Rewind: condannarne 21 per colpire l’Onda!
Scritto il marzo 11th, 2010 da Aska 1 in SAPERI, movimento, tags: nog8, ondaIl tentativo dell’accusa è stato anche oggi quello di distinguere i buoni e i cattivi all’interno di un movimento che in quella stessa giornata ha dimostrato di essere più unito e determinato che mai, tornando insieme in corteo verso Palazzo Nuovo e assumendo con un’assemblea e un comunicato stampa nazionale tutto quanto era accaduto in quella giornata.
Gli avvocati della difesa, che hanno pronunciato oggi in aula le prime arringhe, e che parleranno nuovamente in occasione della seconda sessione dell’udienza preliminare, che si svolgerà il primo aprile, hanno insistito sul fatto che, a differenza di quanto sostenuto dall’accusa, i momenti di tensione venutisi a creare in seguito al tentativo, da parte degli studenti, di violare la “zona rossa”, non fossero premeditati e studiati a tavolino, ma fossero in realtà conseguenza di una pratica naturale e spontanea che aveva portato migliaia di persone, tutte insieme, a scendere in piazza in modo dirompente e determinato.
Lo “scudo-ariete” immaginato dal pm Sparagna non è nient’altro che lo striscione di apertura del corteo, i “cattivi” sono in realtà rappresentati dalle migliaia di studenti e studentesse scesi in piazza che hanno, in tutti questi mesi, continuato a ribadire che “dietro quello scudo c’eravamo tutti”.
Non sono dunque bastati tutti gli attestati di solidarietà, tutte le azioni di protesta in tutta Italia da parte delle varie articolazioni dell’Onda, le occupazioni dei Rettorati, i cortei, le conferenze stampa, le migliaia di firme raccolte nel mondo accademico italiano e non solo, la presenza il 24 febbraio di delegazioni da tutta Italia, a far ricredere il pm Sparagna e le sue deliranti accuse.

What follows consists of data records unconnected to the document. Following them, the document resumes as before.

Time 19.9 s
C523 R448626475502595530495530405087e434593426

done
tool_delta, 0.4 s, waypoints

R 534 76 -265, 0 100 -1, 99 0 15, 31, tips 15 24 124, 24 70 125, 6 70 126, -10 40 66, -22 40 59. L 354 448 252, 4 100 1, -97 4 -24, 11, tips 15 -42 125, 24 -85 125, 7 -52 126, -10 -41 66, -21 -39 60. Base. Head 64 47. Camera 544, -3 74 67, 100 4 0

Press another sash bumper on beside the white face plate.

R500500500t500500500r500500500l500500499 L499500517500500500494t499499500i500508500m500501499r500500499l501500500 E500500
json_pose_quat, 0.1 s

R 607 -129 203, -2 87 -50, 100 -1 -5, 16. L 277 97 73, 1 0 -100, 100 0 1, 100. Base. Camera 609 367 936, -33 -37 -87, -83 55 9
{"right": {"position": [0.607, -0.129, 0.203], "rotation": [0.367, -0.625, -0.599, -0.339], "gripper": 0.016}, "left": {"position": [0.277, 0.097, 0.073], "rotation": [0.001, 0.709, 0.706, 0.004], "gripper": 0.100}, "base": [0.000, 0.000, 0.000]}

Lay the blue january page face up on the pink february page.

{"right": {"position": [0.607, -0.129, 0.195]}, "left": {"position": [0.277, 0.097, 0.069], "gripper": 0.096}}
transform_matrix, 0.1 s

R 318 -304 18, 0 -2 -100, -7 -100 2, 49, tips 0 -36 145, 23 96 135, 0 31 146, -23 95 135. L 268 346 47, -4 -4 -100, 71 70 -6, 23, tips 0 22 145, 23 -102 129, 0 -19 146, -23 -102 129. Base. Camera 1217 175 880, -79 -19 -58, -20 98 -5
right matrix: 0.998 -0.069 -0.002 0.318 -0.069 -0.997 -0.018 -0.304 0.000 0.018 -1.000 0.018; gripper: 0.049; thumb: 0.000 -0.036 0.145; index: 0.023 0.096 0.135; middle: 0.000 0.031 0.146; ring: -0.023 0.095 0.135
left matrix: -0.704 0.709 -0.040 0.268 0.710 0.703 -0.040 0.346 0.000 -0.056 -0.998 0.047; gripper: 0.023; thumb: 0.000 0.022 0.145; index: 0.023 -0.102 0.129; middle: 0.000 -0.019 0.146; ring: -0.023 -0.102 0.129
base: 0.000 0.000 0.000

Oggi stesso, gli studenti e le studentesse di tutta Europa, ritrovatisi a Vienna per un controvertice in occasione delle celebrazioni per l’anniversario della dichiarazione di Bologna, hanno esposto l’ennesimo striscione di solidarietà e di assunzione delle giornate del maggio torinese, che recitava “No rewind, Rewave! We were all behind that shield”.
In conclusione, ancora a maggiore ragione dinnanzi a quanto, quest’oggi, in aula è stato palesato dalla controparte, il processo Rewind, la sua articolatura evidentemente politica, per il movimento dell’Onda, non potrà che continuare ad essere un campo di battaglia dentro il quale spendersi per decostruire un teorema Sparagna già mozzato dalle mobilitazioni diffuse di quest’estate (concretizzatosi con la liberazione dei compagni dalle carceri), contrapponendosi alle ultimi infime carte di una magistratura che spera (ma fallirà ancora!) di demolire la ricchezza e la potenza di quanto costruito nelle università (e non solo) fino ad ora. Che la storia non possa essere scritta dai tribunali è l’assunto dal quale partire, ribadendo e rivendicando quanto fatto a Torino, un percorso politico che non può e non sarà arrestato dal tintinnio delle manette e dal sinistro moralismo che aleggia da troppo tempo. Dietro quello scudo, oggi più che mai, c’eravamo veramente tutt*.